On September 29th, Deerfield held its first student-centered workshop regarding healthy relationships and consent, an event which some community members felt lacked in effectiveness.

Credit: Lily Lin

The Student Life Office organized the workshop to take place in partnership with the Rape, Abuse, & Incest National Network (RAINN), the nation’s largest non-profit anti-sexual assault organization.

For the event, RAINN representatives Zoomed with each grade in a different location. The workshops consisted of several activities such as a consent questionnaire, videos regarding the dangers of abrupt changes in emotions, and hypothetical scenarios used to show students how to identify red flags in a relationship. 

“The workshop was a great way to mind and warn students about the importance of consent and having healthy relationships, especially in a place like this, where we have a lot of freedom,” Emi Takegami ’25 said.

Yet during the presentation, one slide featured a harassing text chain that included a transphobic insult. According to RAINN, it was meant to exemplify the technological harassment and boundary violations that can occur through texting. 

“While most of the content within the presentation was good, positive messaging, the few sections that weren’t proved a massive distraction, undermining everything else that was said,” Will Sussbauer ’23, a member of the Gender and Consent committee and leader of the Gender and Sexuality Alliance, wrote in an email.

Sussbauer acknowledged that RAINN was trying to use the phrase “trans people are liars” to illustrate a red flag in a relationship, but also said that “it came out of nowhere and was unnecessary, distracting from the larger point that they were trying to make.”

A representative from RAINN gave a statement responding to the feedback given by Deerfield students.
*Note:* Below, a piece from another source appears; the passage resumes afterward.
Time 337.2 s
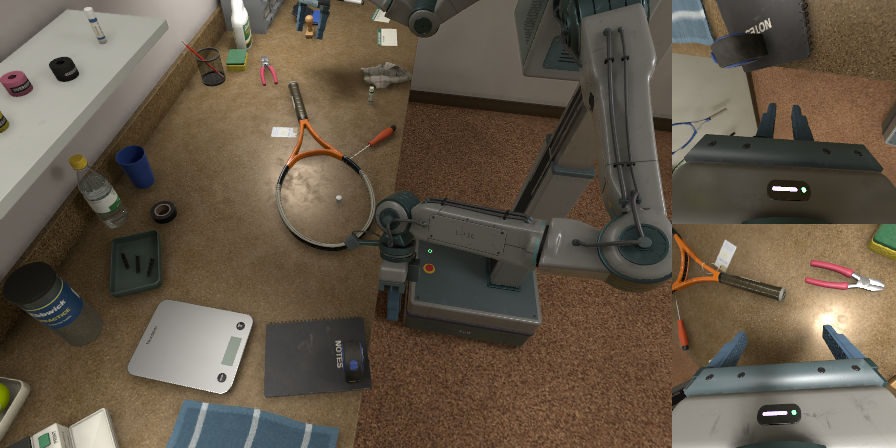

It acknowledged that they could have used further context around the use of the image and clarified that the insult was “intended to validate the interrelatedness between homophobia, transphobia, and sexual misconduct.” 
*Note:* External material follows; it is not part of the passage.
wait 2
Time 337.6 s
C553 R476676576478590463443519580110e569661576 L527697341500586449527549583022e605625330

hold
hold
“What we have learned from your feedback is that we did not provide an appropriate amount of context during the workshop for this example of harmful behavior, and that without that context, our intention and message may have been lost or its impact startling,” a RAINN representative said. 

During the workshops, counselors were also staffed in the Health Center to support anyone who felt uncomfortable with the presented material.

According to a few other students, while they felt it was important for the school to have these workshops and promote advocacy for healthy relationships, having it over Zoom made it easy for them to disengage.

“I would have loved to see discussions either within advisory groups or co-curriculars that asked follow-up questions more specific to Deerfield and how the students, faculty, and administration may work to create a better environment on campus,” Sussbauer said. 

The RAINN workshops mainly focused on the topic of romantic relationships, but Assistant Head for Student Life Amie Creagh also emphasized wanting to promote healthy boundaries in all relationships. 

“We’re not just talking about healthy romantic relationships. Any relationship benefits from a clear understanding of what feels right, what boundaries are, and what healthy relationships look like,” Ms. Creagh said. “It’s a part of our responsibility as an office to ensure that just alongside academics, we’re also trying to impart the skills of lifelong learning and happiness.”

Deerfield has held RAINN-administered faculty workshops since 2019, according to Assistant Head for Student Life Amie Creagh. 

Moving forward, Deerfield is planning to continue its partnership with RAINN and will remain in contact to discuss potential future workshops or training. The Deerfield Gender and Consent committee is also looking to take on the role of spreading awareness regarding healthy relationships and consent.